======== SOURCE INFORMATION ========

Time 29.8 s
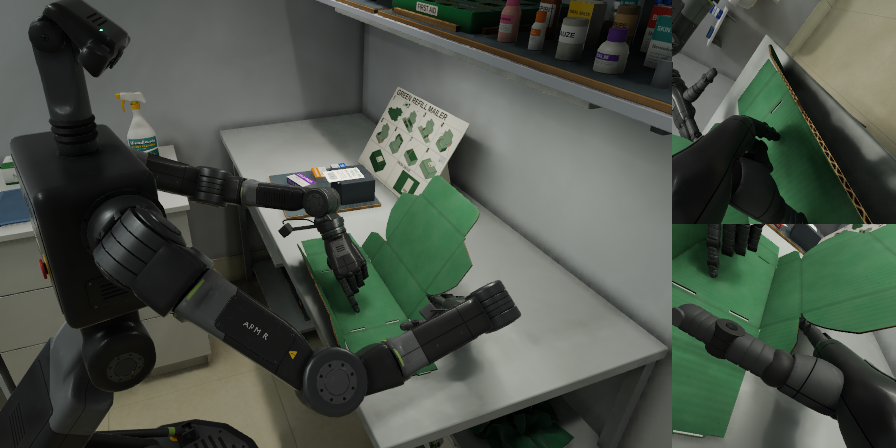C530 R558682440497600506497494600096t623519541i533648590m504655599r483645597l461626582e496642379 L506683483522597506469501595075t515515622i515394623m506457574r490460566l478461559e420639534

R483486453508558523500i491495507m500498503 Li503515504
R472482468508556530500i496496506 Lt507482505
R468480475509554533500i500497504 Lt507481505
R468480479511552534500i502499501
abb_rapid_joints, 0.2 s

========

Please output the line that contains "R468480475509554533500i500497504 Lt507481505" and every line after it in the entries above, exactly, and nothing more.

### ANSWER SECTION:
R468480475509554533500i500497504 Lt507481505
R468480479511552534500i502499501
abb_rapid_joints, 0.2 s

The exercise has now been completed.